Hadjian warns against outing Armenians in Turkey—especially in the provinces. The fear of the little girl in the mountains of Sasun, spoke volumes. Being known to be Armenian can often result in dire consequences. So those who do not want to be known should not be censured for not immediately coming out and proclaiming themselves as Armenians. And I couldn’t agree more. I have seen that fear.

Hadjian says his ‘initial introduction would have finished with the following line: “There is nothing for you to fear, little Sasun girl. You are not alone.” These fine-sounding words are, at best, nothing else if not irresponsible.’

That fear and paranoia are ever-present in these people’s lives is horrible. The two most repeated descriptions in the book are: ‘fear’ and ‘pejorative’.

The chapter on Bitlis immediately put me in mind of my visit there. Apart from the general hostility which we encountered, there was a gendarme who realised that one in our group spoke Turkish. He offered to bring a shovel to dig up ‘the gold’. Everywhere we travelled, the Turks were sure there had to be gold and that we were concealing treasure maps.

We too met with the child-like desire of Kurds to hear our eternal thanks and brotherly love for them which Hadjian encountered. They are proud of their newly discovered zeal for atonement for their deeds during the Genocide and their ‘cherry-picked historical facts.’

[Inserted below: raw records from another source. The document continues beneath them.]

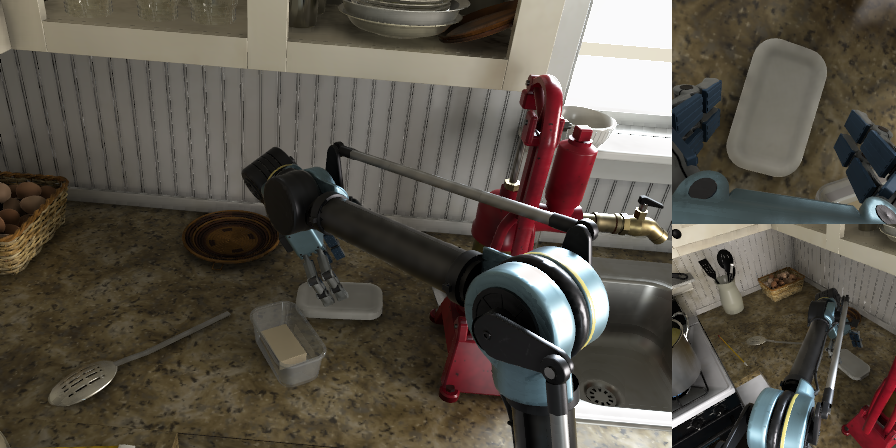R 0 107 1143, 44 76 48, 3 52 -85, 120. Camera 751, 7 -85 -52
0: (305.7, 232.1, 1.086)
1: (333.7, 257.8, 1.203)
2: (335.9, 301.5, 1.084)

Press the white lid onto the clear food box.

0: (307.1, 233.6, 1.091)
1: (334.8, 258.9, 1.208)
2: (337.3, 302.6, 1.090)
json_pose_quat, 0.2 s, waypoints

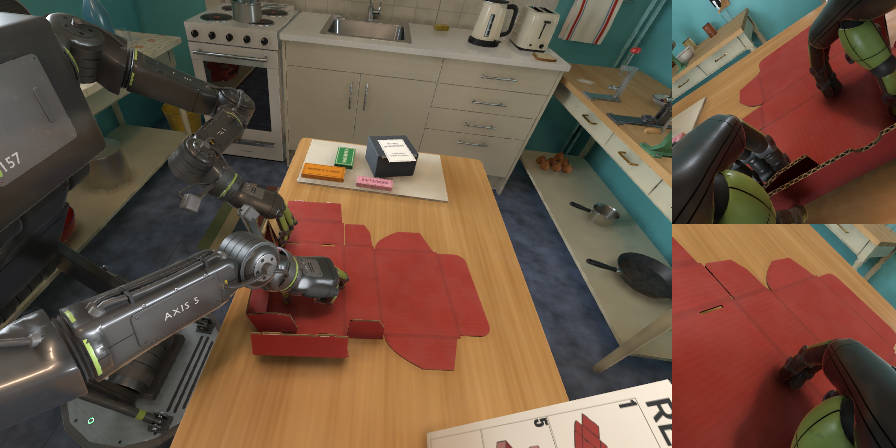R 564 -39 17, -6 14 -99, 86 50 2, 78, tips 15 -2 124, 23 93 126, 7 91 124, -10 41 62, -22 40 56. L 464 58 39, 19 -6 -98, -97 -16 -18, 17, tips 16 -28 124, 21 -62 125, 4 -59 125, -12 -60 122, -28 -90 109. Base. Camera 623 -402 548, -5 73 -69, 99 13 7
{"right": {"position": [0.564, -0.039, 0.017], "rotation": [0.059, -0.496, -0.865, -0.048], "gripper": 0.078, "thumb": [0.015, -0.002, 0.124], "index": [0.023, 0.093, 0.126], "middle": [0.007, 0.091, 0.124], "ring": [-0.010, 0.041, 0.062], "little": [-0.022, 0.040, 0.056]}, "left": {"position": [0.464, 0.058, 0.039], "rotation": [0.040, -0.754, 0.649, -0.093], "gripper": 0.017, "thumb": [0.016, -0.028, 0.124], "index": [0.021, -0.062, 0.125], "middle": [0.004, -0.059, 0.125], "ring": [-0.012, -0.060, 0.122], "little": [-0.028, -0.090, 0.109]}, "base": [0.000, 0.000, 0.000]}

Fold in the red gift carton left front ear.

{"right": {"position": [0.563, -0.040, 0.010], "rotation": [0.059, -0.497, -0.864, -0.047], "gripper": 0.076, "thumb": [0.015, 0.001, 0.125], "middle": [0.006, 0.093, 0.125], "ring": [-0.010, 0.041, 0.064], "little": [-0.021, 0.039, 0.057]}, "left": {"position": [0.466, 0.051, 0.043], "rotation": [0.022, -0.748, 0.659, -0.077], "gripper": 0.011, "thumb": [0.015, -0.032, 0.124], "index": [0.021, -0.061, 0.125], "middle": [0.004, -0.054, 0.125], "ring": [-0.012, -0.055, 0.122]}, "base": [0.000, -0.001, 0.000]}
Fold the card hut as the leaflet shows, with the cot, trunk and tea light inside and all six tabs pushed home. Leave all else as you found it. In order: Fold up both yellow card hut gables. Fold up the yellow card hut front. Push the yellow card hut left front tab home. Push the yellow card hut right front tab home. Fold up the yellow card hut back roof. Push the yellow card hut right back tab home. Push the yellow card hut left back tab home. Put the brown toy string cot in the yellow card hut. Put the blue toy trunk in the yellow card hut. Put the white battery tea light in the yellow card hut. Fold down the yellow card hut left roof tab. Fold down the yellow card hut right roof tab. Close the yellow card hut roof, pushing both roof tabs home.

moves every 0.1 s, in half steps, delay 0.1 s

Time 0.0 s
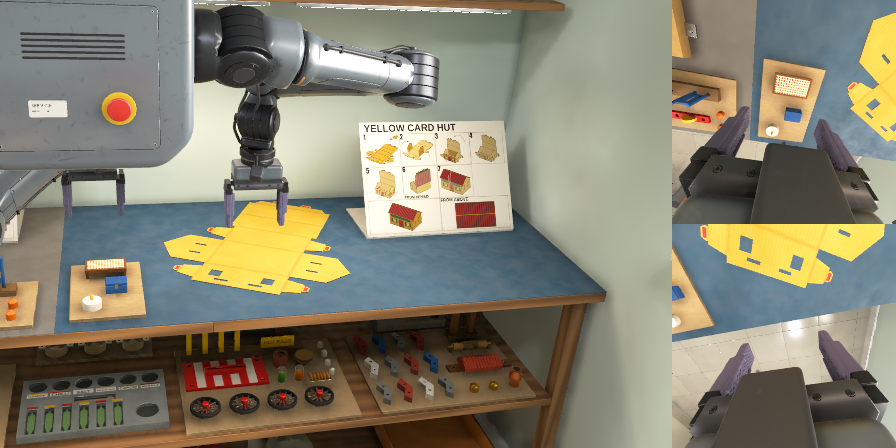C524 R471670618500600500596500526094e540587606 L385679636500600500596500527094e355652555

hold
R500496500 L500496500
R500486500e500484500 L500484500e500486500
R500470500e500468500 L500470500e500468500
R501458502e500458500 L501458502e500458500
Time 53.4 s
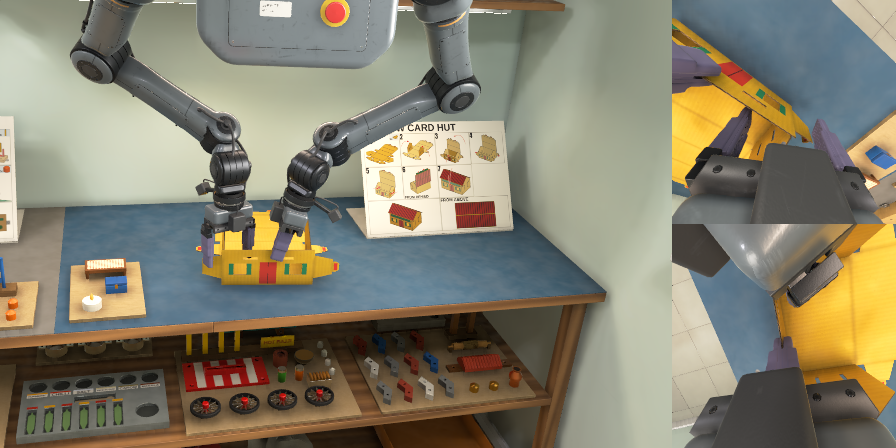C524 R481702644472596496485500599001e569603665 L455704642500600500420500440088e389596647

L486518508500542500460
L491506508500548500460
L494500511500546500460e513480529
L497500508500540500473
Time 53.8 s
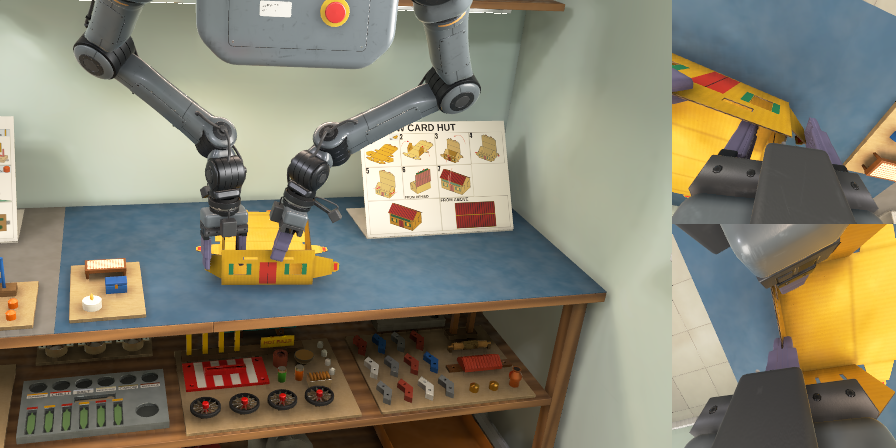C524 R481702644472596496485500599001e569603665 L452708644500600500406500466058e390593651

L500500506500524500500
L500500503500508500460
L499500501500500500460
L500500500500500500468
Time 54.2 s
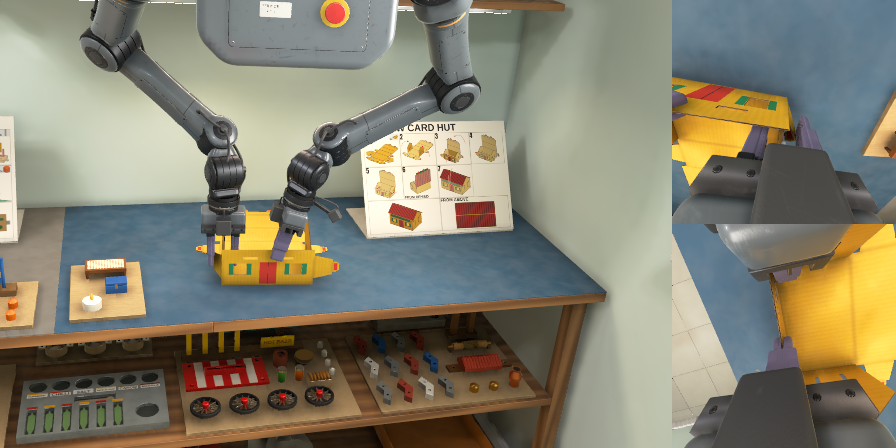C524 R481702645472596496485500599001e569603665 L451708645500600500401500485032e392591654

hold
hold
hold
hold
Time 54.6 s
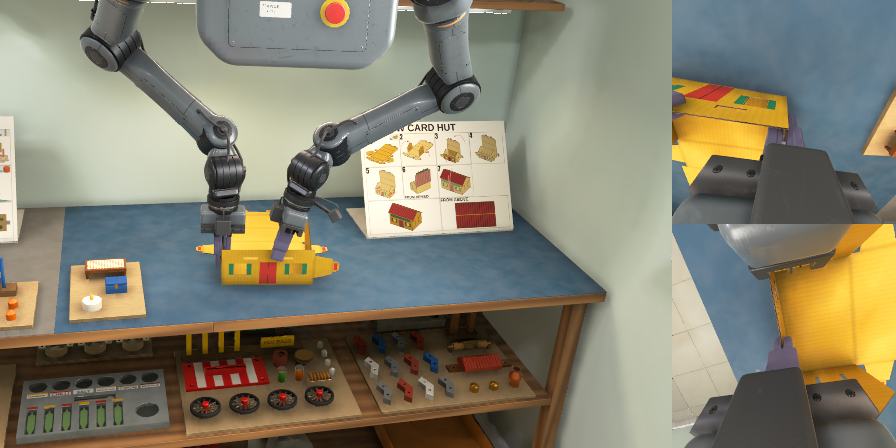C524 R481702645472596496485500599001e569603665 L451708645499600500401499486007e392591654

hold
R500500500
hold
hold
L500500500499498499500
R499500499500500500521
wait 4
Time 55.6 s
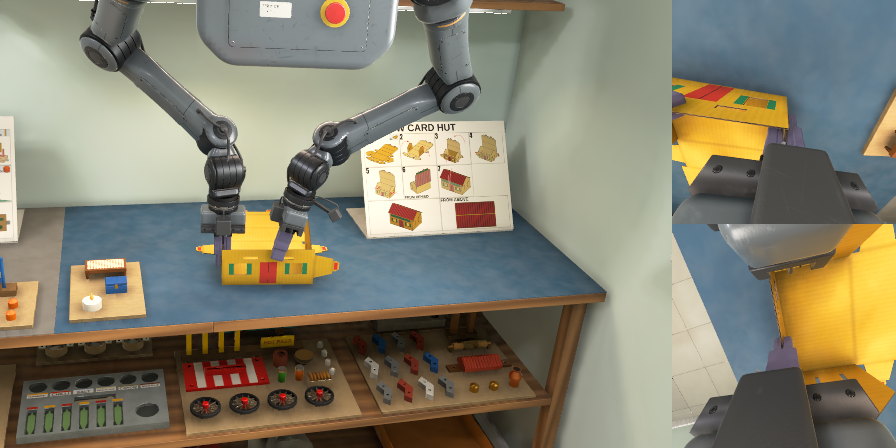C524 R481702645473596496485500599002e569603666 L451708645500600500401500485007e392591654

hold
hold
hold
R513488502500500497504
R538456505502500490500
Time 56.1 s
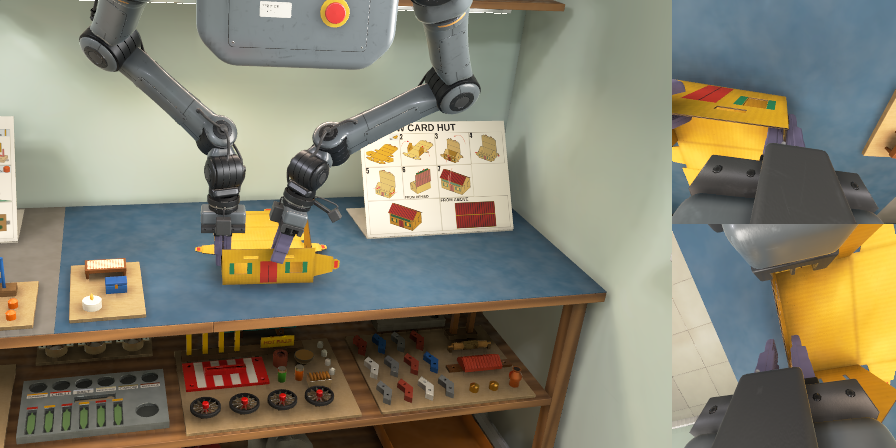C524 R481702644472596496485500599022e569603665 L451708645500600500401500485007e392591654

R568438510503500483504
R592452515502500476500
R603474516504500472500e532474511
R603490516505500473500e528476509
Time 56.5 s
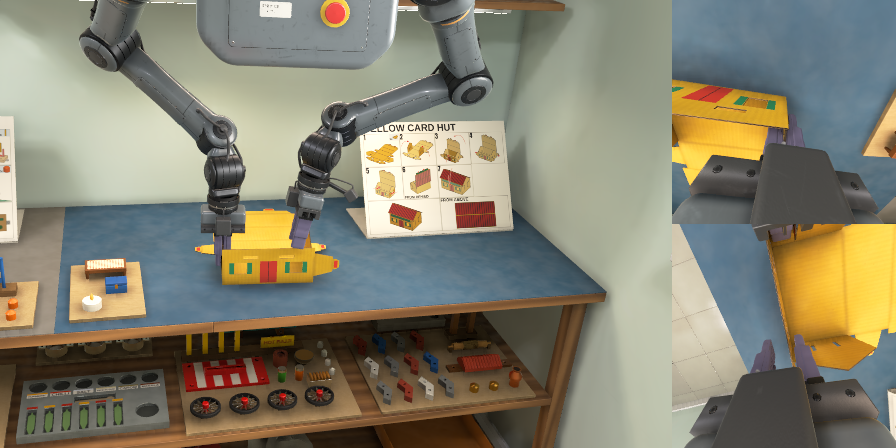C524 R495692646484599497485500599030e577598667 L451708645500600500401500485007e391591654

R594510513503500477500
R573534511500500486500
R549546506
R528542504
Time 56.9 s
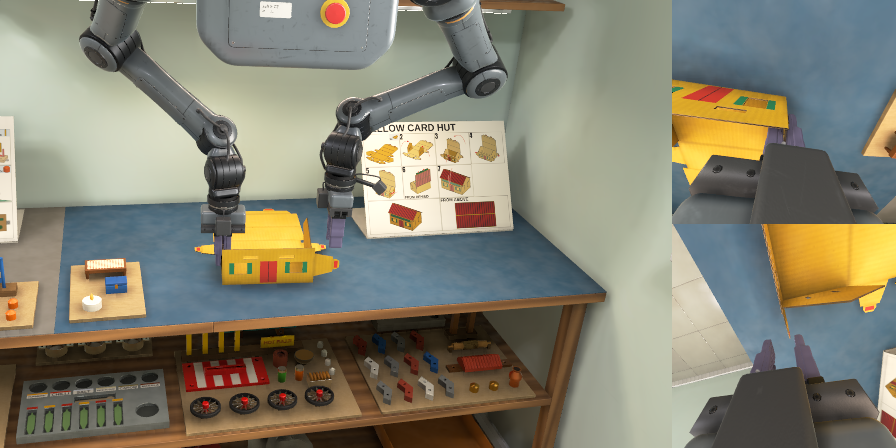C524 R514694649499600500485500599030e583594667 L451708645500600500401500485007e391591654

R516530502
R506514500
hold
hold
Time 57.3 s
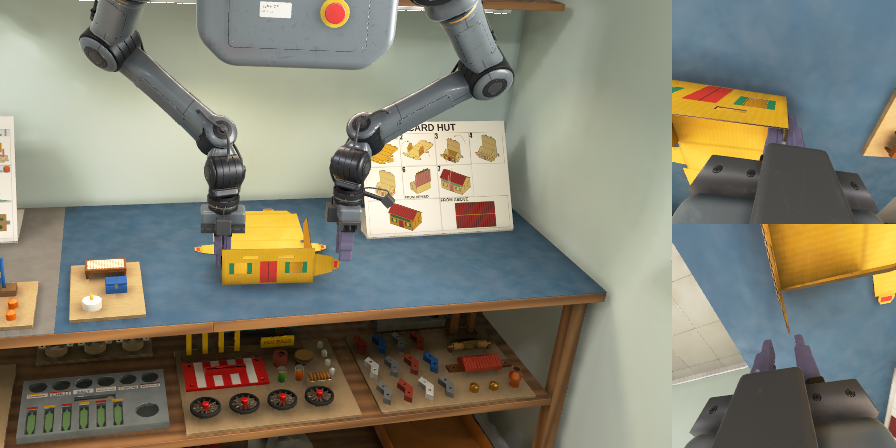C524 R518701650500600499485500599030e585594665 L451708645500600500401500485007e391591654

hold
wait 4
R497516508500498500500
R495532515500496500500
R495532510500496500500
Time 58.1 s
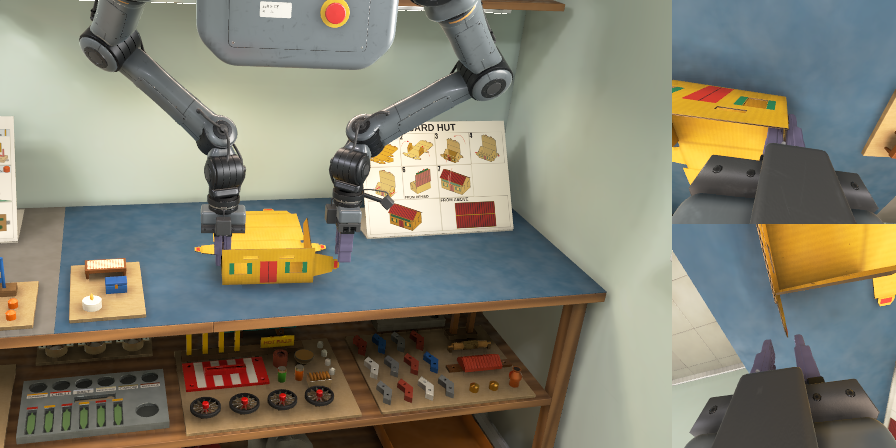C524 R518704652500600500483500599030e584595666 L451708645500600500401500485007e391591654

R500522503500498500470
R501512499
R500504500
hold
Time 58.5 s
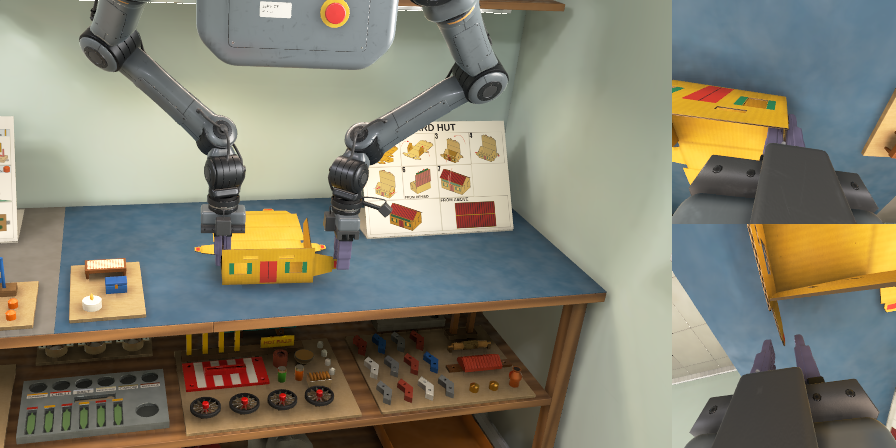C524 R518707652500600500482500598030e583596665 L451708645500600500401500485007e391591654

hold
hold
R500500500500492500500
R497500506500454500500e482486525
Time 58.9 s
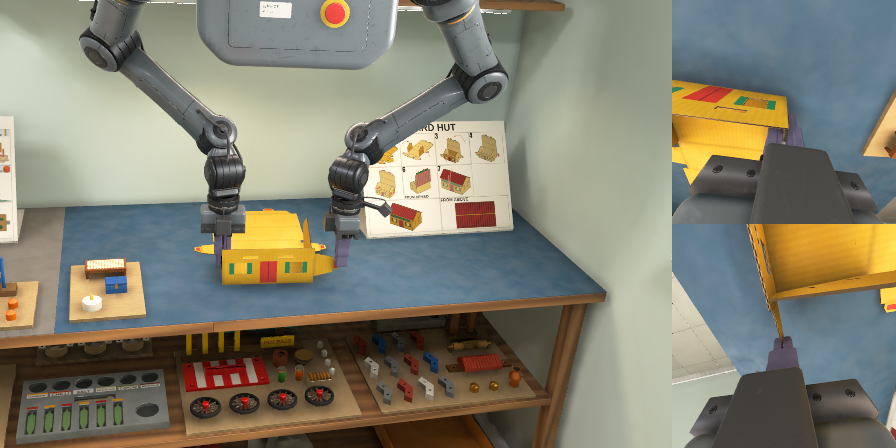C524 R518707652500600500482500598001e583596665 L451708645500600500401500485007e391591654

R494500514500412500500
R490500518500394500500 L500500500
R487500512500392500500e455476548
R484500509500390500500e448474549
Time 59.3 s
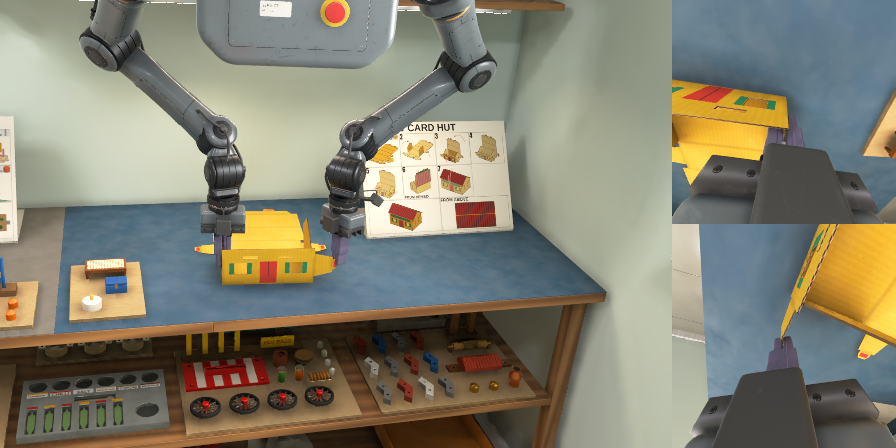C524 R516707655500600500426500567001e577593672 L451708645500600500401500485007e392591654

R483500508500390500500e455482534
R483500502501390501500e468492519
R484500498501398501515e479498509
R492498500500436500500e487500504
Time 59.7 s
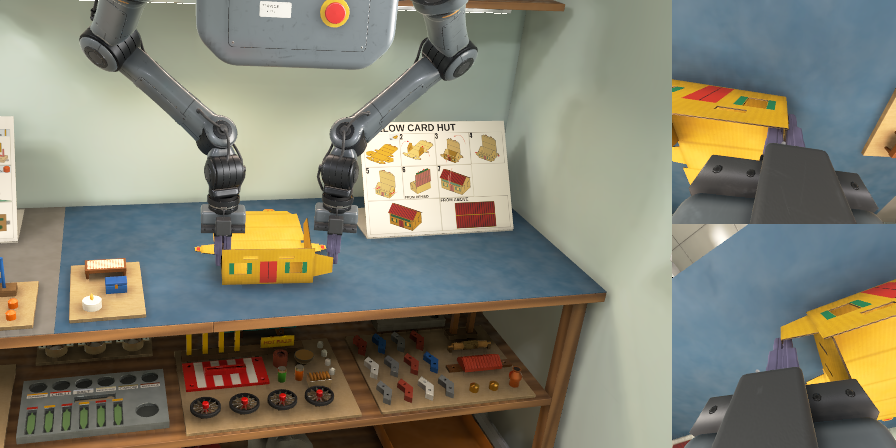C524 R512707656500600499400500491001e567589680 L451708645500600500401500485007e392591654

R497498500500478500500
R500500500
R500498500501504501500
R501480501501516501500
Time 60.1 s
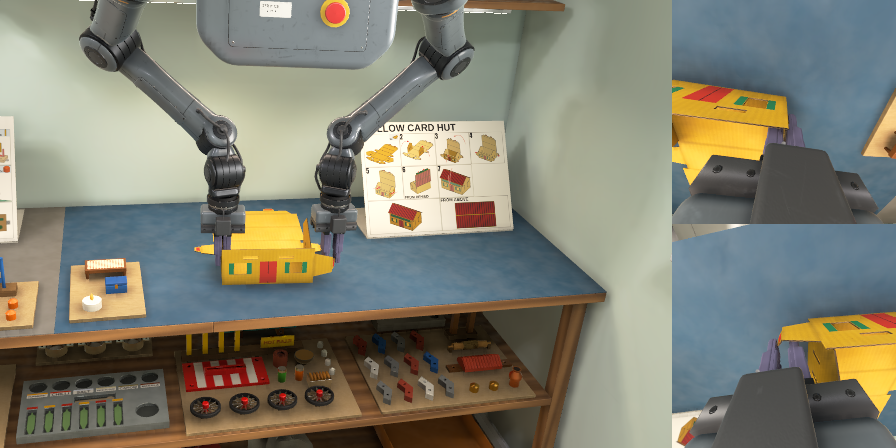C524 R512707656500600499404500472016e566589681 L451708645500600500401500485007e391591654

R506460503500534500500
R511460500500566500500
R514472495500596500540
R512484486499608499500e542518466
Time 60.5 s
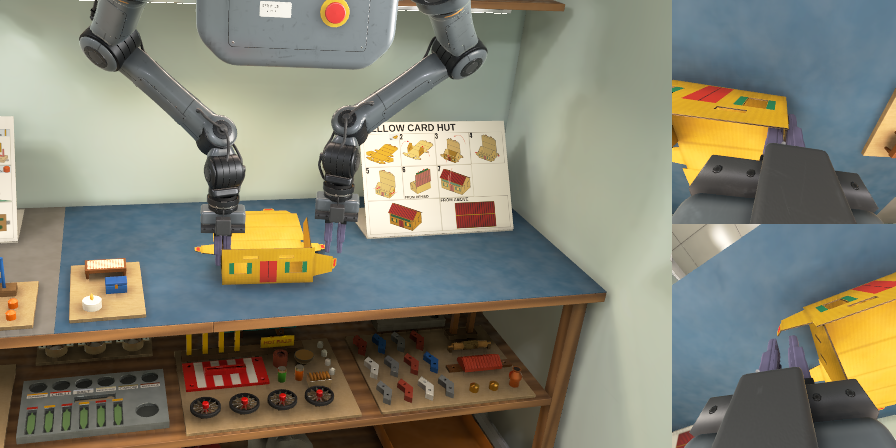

Hadjian says that nowhere did he encounter fear like that at Adana. Indeed, that is how I felt there. The aggressive stance of the many young men who wanted to know what were doing there and repeatedly using the word giavour jostled us—they knew what they were saying.

That the Patriarchate in Constantinople rebuffed a man’s attempts to find out about his Armenian family before the Genocide does not surprise me at all. I asked the (then acting) Patriarch too—about Aintab—and he was dismissive to the point of rudeness and hostility. So I can well believe how some of the unkibar people from the provinces might be treated.

Antap, or Aintab as I prefer it, is the chapter I enjoyed most. Perhaps because that was the city I paid closest attention to when there; I visited everywhere mentioned by Hadjian. The once great mansions turned into ‘museums’ of nothing, or garish cafes and hotels, the Armenian writing on the walls now described as ‘ancient Turkish’ makes one want to laugh—or maybe cry. I even had some pakhlava at Abuśoglu, and yes, the name is very proudly displayed.

Fear everywhere is pervasive and the disfigurement of all vestiges of Armenian culture ongoing.
‘It was Genocide by other means continued, before my eyes.’ Hadjian writes. One cannot get away from it.

I truly think this is a very important work. Not just for Armenians, but for anyone studying the after-effects of Genocide.